Weil die Realität so ist, gilt es nach Wegen zu suchen, wie das wirtschaftlich Vernünftige über entsprechende finanzielle Anreize oder über neue Organisationsformen erreicht werden kann. Der Vorschlag der Saarbrücker Oberbürgermeisterin Charlotte Britz, die Bewirtschaftung der Bäder auf einen landesweiten Zweckverband zu übertragen, zielt in diese Richtung. Zwar sind die Erfahrungen mit solchen Zweckverbänden – für Abwasser und Abfall gibt es ja bereits den EVS – nicht allzu ermutigend, doch ließe sich bei intelligenter Ausgestaltung wohl eine spürbare Verbesserung gegenüber dem Status quo erreichen. Vielleicht würden aber bereits Trägergesellschaften auf Kreisebene ausreichen, um lokales Besitzstandsdenken zugunsten vernünftiger Verbundlösungen zu überwinden. Die Kreise hätten dann jedenfalls eine weitere wichtige Aufgabe, die ihre Existenz zusätzlich rechtfertigen würde.
Angebot an rückläufige Nachfrage anpassen!
In der Sache ist zweierlei nötig: Erstens gilt es, eine mittel- bis langfristige Zielplanung zu erstellen, die sowohl der rückläufigen Bevölkerungsentwicklung und dem Jugendschwund als auch der angespannten Finanzlage der öffentlichen Hände Rechnung trägt. Im Ergebnis wird man wohl nicht umhin kommen, die Zahl der Bäder bis Ende des Jahrzehnts um mindestens ein Drittel zu reduzieren. Dann läge die Wasserfläche je Einwohner in etwa auf Bundesniveau oder etwas darüber, weil ja auch anderswo Bäder geschlossen werden.

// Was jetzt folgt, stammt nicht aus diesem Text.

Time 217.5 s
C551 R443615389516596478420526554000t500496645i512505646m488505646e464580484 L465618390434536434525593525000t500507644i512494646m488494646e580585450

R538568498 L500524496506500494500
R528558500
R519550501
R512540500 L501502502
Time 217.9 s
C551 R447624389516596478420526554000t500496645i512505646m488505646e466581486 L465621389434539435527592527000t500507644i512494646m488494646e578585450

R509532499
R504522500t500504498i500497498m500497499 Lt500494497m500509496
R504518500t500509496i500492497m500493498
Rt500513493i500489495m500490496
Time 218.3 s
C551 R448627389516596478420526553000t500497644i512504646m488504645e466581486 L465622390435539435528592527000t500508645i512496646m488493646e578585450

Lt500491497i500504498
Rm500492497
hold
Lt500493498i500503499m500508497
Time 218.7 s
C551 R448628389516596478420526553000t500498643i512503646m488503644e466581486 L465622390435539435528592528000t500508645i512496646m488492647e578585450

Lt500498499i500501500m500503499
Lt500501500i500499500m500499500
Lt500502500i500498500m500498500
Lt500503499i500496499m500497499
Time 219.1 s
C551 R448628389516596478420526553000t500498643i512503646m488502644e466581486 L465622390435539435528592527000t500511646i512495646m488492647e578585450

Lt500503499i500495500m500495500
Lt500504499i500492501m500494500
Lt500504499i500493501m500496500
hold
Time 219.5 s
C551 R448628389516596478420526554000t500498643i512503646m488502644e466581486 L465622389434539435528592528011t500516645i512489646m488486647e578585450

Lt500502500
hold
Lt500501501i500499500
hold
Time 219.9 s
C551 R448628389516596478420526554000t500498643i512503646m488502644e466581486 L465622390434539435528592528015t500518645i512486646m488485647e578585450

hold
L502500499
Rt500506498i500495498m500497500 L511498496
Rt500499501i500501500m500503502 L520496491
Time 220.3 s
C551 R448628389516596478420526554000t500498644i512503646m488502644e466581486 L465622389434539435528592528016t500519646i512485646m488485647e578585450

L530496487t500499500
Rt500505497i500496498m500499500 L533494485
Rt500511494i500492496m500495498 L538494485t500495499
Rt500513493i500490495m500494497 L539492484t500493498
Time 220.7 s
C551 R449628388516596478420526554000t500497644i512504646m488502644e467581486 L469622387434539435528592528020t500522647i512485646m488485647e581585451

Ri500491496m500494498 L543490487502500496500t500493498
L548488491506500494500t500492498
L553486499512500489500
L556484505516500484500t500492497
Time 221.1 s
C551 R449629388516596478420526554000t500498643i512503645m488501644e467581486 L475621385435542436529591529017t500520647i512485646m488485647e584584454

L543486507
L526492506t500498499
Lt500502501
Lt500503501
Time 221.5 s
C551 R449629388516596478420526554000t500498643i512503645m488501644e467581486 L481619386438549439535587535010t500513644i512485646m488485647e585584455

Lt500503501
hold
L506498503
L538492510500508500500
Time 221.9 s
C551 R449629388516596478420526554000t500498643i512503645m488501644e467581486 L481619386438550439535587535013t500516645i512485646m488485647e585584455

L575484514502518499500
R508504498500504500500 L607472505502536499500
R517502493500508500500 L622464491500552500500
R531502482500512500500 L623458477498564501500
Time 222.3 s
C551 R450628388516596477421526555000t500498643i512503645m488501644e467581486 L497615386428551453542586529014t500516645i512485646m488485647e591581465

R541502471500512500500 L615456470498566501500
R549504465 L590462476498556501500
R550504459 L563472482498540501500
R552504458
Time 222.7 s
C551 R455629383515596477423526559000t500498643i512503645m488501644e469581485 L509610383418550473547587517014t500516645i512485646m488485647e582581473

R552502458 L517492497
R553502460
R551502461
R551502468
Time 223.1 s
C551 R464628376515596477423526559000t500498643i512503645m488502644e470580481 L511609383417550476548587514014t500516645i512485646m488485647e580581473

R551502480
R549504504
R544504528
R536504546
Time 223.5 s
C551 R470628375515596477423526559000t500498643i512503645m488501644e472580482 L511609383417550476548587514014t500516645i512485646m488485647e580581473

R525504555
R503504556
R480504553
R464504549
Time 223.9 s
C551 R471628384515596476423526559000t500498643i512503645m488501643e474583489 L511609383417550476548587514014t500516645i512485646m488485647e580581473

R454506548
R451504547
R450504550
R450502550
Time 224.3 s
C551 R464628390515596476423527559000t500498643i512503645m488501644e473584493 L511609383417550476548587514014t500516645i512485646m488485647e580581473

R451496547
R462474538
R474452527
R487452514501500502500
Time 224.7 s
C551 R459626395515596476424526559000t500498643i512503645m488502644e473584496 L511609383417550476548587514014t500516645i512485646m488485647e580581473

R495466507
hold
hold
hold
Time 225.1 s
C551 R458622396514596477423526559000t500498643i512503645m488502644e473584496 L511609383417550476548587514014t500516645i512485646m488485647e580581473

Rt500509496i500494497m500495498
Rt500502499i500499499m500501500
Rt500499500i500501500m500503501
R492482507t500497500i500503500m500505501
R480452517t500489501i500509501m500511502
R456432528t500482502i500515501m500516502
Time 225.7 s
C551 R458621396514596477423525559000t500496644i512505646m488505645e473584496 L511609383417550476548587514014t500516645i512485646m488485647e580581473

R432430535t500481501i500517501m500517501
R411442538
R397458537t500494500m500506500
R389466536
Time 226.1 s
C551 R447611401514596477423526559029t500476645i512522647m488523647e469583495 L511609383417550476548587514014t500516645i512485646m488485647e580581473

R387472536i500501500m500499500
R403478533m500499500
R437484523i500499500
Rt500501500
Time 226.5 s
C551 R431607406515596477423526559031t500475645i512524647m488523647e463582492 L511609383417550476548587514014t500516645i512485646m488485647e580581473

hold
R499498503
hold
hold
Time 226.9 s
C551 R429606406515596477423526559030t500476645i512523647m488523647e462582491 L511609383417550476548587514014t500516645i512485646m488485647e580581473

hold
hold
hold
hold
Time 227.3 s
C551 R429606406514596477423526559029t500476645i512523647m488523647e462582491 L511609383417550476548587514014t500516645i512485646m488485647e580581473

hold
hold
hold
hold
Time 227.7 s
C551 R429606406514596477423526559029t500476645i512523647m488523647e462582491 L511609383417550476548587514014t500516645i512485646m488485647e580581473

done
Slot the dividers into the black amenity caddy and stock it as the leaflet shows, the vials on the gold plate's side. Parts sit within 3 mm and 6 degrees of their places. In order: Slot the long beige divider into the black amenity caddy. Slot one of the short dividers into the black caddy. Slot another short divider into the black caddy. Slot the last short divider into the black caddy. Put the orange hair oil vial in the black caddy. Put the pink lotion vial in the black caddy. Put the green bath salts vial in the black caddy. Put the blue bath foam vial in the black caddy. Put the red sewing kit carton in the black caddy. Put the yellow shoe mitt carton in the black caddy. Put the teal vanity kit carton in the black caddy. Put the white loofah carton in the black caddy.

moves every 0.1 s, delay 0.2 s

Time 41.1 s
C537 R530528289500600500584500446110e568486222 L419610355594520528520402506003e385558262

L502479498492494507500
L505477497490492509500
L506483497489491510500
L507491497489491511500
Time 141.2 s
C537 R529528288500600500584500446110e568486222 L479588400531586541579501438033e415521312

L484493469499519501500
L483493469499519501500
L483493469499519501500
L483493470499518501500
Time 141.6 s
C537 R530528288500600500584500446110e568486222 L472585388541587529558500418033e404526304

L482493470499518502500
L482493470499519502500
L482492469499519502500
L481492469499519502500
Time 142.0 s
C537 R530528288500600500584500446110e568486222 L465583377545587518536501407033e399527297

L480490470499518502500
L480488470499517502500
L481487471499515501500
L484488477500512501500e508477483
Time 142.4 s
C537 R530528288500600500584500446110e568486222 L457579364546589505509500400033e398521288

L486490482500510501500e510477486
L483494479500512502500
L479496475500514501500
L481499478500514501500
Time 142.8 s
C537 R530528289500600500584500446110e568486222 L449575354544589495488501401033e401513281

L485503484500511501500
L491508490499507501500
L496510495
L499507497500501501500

Markt und Wettbewerb nutzen!
Zweitens ist zu entscheiden, wie die Bäder, die bleiben sollen, wirtschaftlich saniert, modernisiert und betrieben werden sollen. Zu prüfen ist insbesondere, inwieweit sich über privatwirtschaftliche Lösungen bessere Ergebnisse erzielen lassen. Denkbar wäre es etwa, mehrere Bäder zu regionalen Losen zusammenzufassen und deren Bewirtschaftung dann qua Ausschreibung an Private zu übertragen. Zwar würde man auch dann wohl nicht ohne Zuschüsse auskommen. Doch wäre der Zuschussbedarf wohl deutlich niedriger als die Defizite, die beim Betrieb in staatlicher Regie anfallen.
Kooperationen über kommunalen Finanzausgleich fördern
Zu prüfen ist auch, wie der kommunale Finanzausgleich so umgestaltet werden kann, dass er die Entwicklung hin zu mehr Wirtschaftlichkeit künftig stärker vorantreibt. Warum nicht Zuschüsse nur noch für solche Projekte gewähren, die sich nachhaltig rechnen? Warum nicht Verbundlösungen zwischen mehreren Gemeinden mit höheren Zuschusssätzen fördern?
Keine Frage: Es gibt viele mögliche Wege, die zum Ziel führen. Keiner davon ist einfach. Doch ist es höchste Zeit, das Thema offensiv anzugehen und nach praktikablen Lösungen zu suchen. Denn die Zukunftschancen unseres Landes sind umso besser, je rascher und konsequenter die Kommunen das Geld, das bisher in schwach ausgelastete und unwirtschaftlich betriebene Infrastrukturen fließt, dazu verwenden, ihre Haushalte wieder ins Lot zu bringen und Zukunftsinvestitionen zu finanzieren, die den Standort nachhaltig aufwerten.